Convolutional neural networks (CNNs), due to their network architecture which incorporates weight sharing and small local receptive fields, have significantly reduced the number of node connections compared to conventional neural networks. This simplification of network connections has made CNNs widely applied in deep learning models [
15,
16,
17]. CNNs can train their parameters using jamming signals, eliminating the need for manual feature extraction and the design of decision trees for classification criteria. As a result, CNNs have been extensively used in the research of classifying and recognizing radar jamming signals [
18].
In [
19], a jamming recognition algorithm based on improved LeNet·CNN network was designed which extracted one-dimensional radar received signals and adjusted the network structure parameters to achieve optimal performance for the recognition of jamming signals. Ref. [
20] obtained the time-frequency spectrogram of jamming signals by short-time Fourier transform, combined with the improved VGGNet·16 network model for feature learning and training, and the simulation verified that the algorithm is still effective for the identification of six kinds of mixed jamming. Ref. [
21] adopted an adaptive cropping algorithm to crop most of the redundant information of the time-frequency image and kept the complete information of the jamming in the CNN for training, and finally achieved the recognition of nine kinds of jamming signals with high accuracy and fast iteration. In [
22], a 1D CNN-based radar jamming signal classification model was proposed to achieve the classification of 12 typical jamming signals by putting the real and imaginary parts of jamming signals into the parallel network for training. In [
23], a CNN was constructed using the real and imaginary parts of the signal as inputs. With sufficient training samples, this method demonstrated excellent recognition capabilities. The mentioned papers primarily address the issue of recognizing jamming when there are sufficient labeled samples.
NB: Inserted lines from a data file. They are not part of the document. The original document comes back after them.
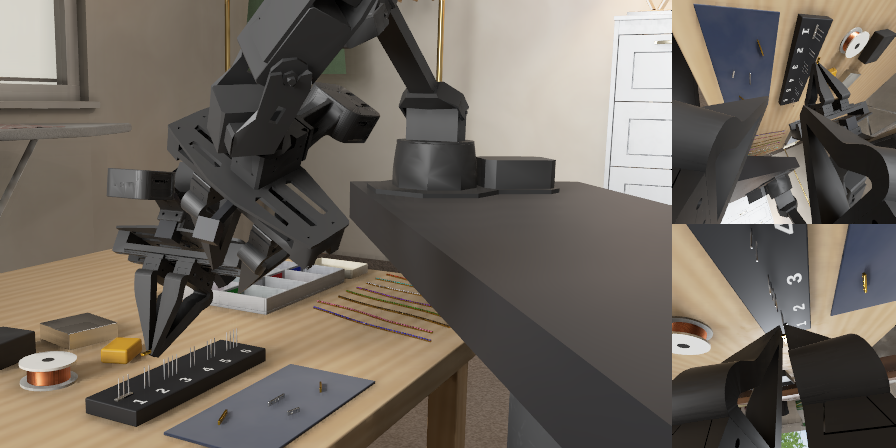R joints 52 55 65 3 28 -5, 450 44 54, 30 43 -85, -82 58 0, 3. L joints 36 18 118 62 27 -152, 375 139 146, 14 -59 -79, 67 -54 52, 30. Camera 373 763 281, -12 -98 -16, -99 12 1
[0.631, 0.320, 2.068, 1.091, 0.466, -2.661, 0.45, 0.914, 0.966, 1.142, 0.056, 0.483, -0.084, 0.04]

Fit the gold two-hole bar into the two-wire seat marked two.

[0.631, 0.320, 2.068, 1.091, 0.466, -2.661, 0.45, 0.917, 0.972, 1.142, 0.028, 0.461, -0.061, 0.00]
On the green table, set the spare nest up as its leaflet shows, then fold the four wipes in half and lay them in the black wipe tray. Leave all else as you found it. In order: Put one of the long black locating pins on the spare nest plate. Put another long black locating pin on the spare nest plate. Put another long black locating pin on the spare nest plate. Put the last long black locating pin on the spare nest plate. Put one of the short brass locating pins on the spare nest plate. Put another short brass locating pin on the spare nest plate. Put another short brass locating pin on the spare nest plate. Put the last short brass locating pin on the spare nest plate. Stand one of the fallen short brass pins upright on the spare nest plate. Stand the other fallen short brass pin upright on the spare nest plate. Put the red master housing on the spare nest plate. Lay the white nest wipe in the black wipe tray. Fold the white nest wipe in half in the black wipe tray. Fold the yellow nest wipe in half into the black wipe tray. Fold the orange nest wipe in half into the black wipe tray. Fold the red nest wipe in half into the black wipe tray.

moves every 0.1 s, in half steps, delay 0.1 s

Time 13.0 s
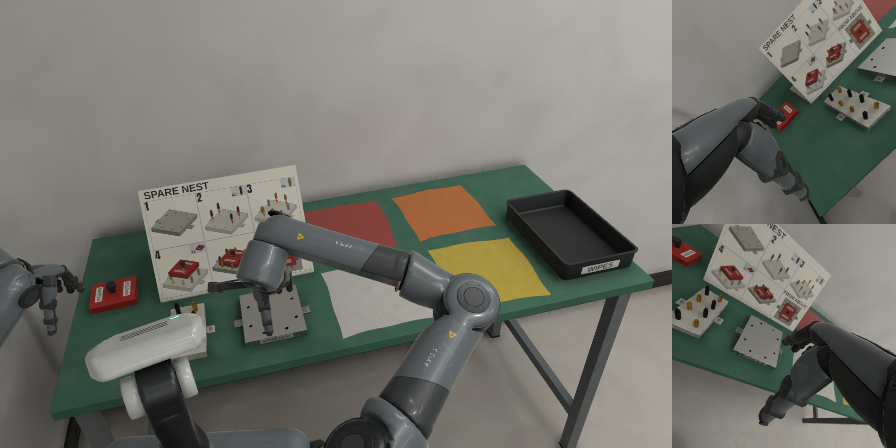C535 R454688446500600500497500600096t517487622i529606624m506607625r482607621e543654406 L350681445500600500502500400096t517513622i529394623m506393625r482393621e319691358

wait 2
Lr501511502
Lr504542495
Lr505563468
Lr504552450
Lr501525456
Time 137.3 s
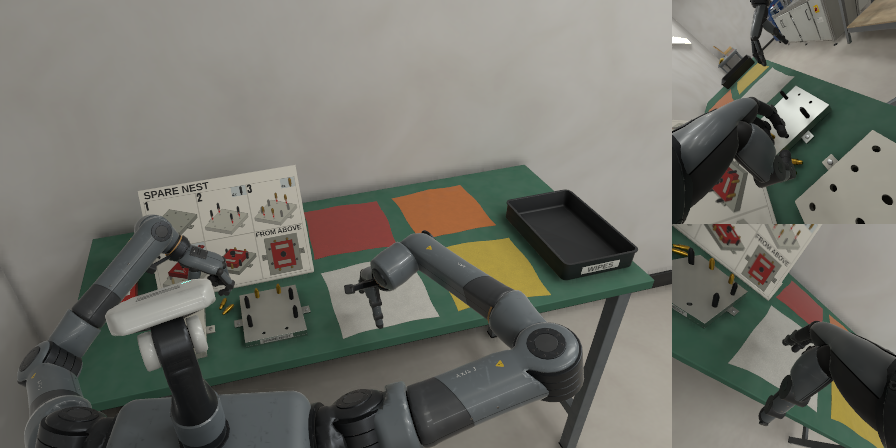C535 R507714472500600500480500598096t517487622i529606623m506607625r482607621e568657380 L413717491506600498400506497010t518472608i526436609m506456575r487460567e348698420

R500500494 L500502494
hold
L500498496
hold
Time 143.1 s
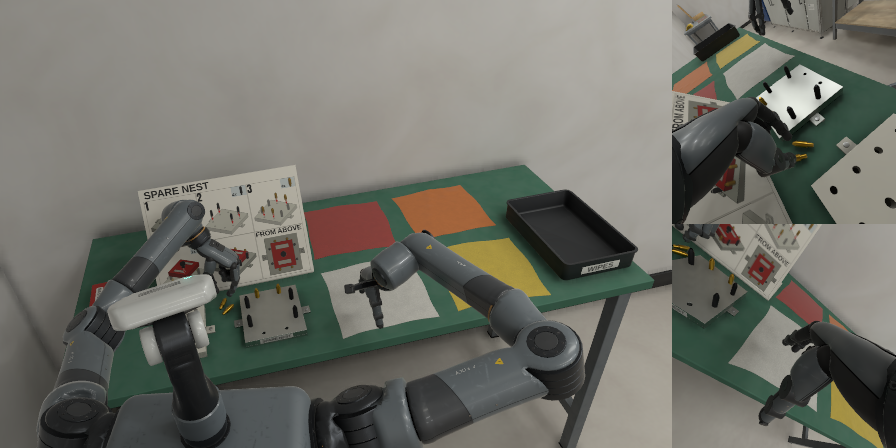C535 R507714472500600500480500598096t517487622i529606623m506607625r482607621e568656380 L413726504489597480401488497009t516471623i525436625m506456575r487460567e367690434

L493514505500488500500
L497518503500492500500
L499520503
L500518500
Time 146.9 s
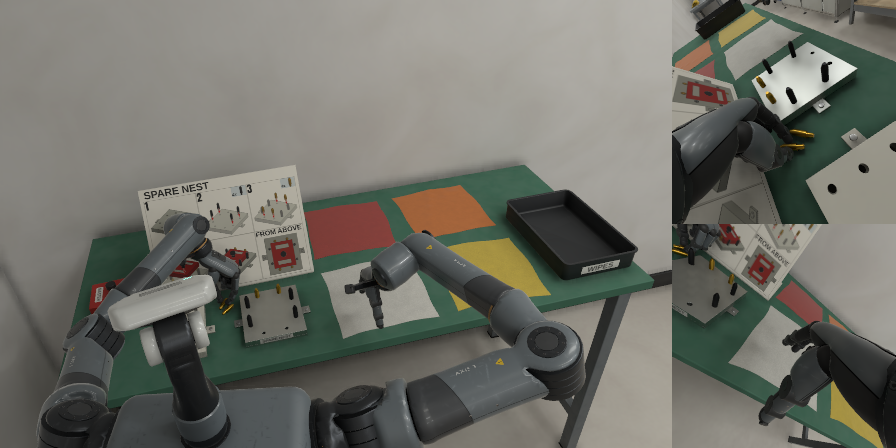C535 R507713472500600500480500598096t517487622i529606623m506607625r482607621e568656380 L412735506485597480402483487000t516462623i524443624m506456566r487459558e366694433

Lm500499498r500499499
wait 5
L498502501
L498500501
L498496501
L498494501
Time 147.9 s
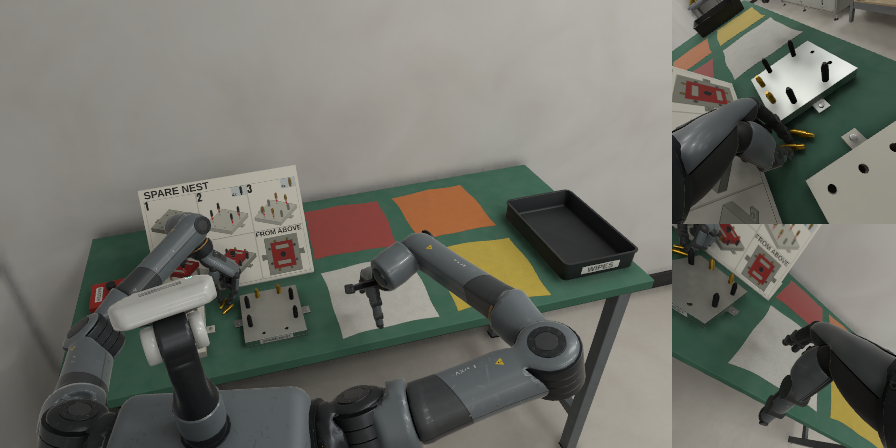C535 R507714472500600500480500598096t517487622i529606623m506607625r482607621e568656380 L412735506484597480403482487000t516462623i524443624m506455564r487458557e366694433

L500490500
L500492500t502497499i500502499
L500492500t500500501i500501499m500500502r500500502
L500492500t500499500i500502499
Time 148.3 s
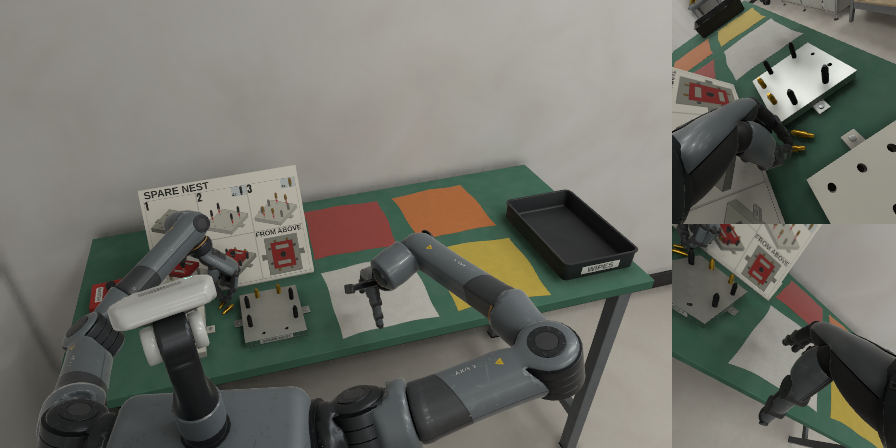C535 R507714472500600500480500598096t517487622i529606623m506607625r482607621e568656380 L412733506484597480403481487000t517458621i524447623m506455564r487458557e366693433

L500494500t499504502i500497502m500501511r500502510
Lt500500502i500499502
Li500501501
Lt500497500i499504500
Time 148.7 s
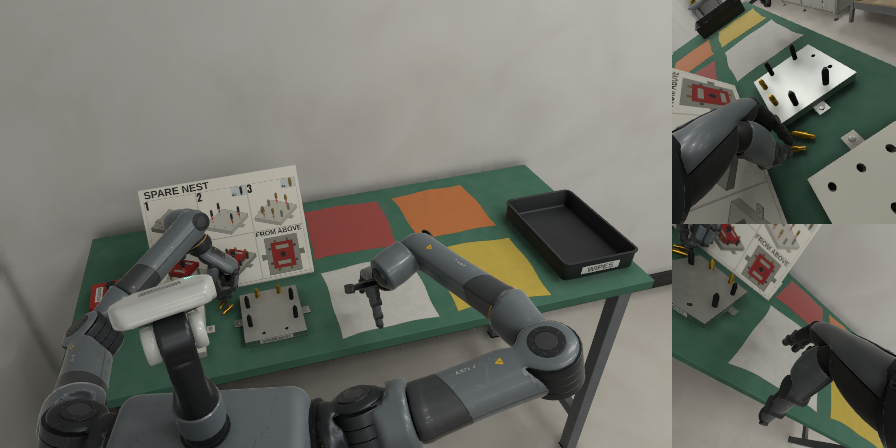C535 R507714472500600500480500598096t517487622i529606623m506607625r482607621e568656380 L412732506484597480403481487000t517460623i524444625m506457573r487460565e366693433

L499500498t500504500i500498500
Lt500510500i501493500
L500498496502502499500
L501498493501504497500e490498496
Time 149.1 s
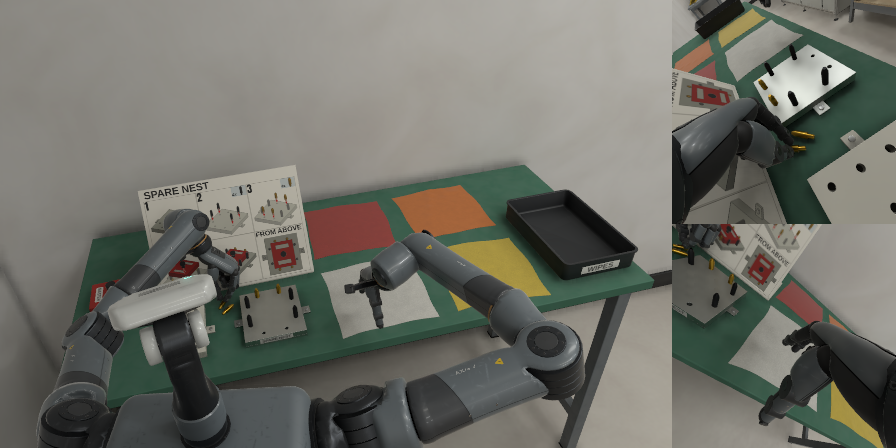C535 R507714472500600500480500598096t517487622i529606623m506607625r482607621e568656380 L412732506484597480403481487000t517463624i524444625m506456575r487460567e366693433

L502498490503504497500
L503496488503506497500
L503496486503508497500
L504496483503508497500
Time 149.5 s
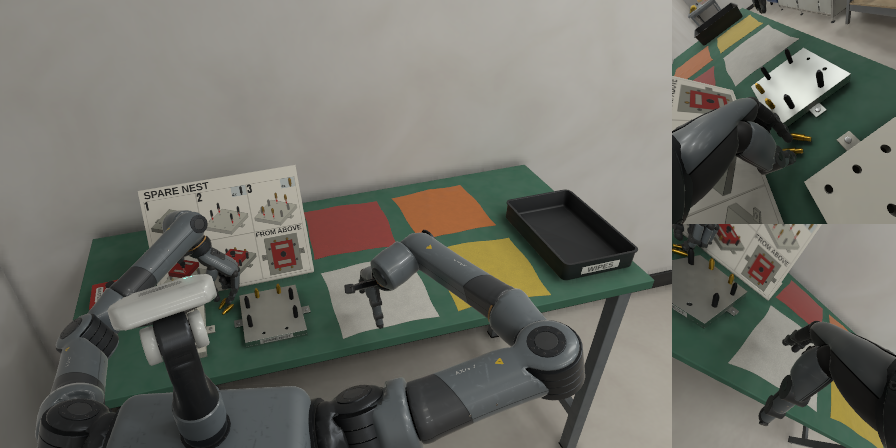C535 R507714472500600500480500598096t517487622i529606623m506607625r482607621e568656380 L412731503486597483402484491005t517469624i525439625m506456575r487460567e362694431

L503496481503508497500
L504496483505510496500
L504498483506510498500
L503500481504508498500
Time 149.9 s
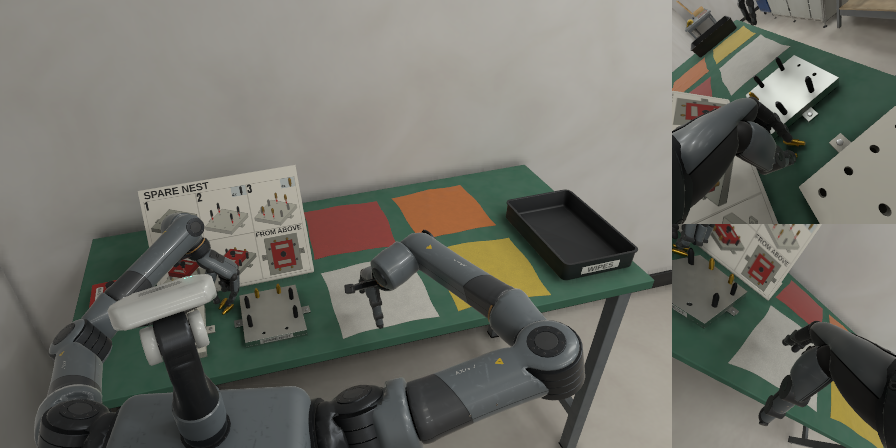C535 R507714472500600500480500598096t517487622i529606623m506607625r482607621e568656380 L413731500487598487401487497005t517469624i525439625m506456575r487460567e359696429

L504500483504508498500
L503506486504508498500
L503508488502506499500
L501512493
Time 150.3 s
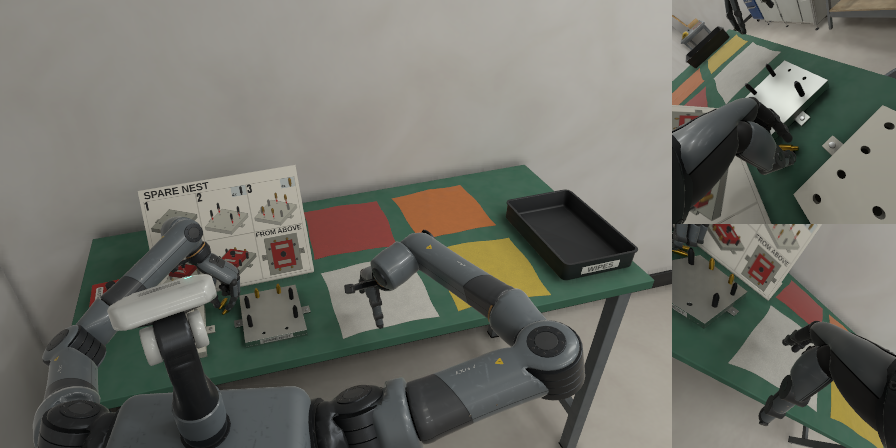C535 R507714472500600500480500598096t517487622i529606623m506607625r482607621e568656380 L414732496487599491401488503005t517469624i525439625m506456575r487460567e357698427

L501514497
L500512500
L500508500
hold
However, [
6,
24,
25] considered the case of insufficient labeled samples. Ref. [
6] proposed a method based on a time-frequency self-attentive mechanism. The recognition rate for most of the patterns of jamming reaches 90% when the samples with labels account for 3%. In [
24], Tian et al. inputed features obtained through empirical mode decomposition and wavelet decomposition into the network. Simulations conducted on a dataset consisting of only 8400 samples showed that the recognition rates for four types of jamming were all above 90% when the JNR exceeded 6 dB. In [
25], a large number of unlabeled samples were first used to train an jamming recognition network to extract valuable features. Then, a small number of labeled samples were used to improve the classification accuracy.
Although the application of deep learning technology in radar jamming recognition is rapidly developing, the current methods still suffer from the closed-set assumption, i.e., the existing methods assume that the jamming patterns are included in the training set. However, in the actual battlefield environment, the enemy may invent new jamming patterns, making it challenging to collect data for all patterns in the training set, so the actual radar jamming environment is an open set scenario, i.e., the test environment is likely to have jamming patterns that do not exist in the training jamming library. In the actual open set jamming scenario, when a jamming pattern that does not exist in the training jamming library appears in the test environment, the existing radar jamming identification methods will incorrectly identify this unknown jamming as one of the known jamming patterns. In [
26], Zhou et al. first investigated the open set recognition problem for radar jamming; however, the method can only detect or reject the unknown patterns, but cannot effectively identify the unknown patterns. How to further classify these unknown pattern signals remains a challenging task, and it falls under the research domain of open world recognition (OWR).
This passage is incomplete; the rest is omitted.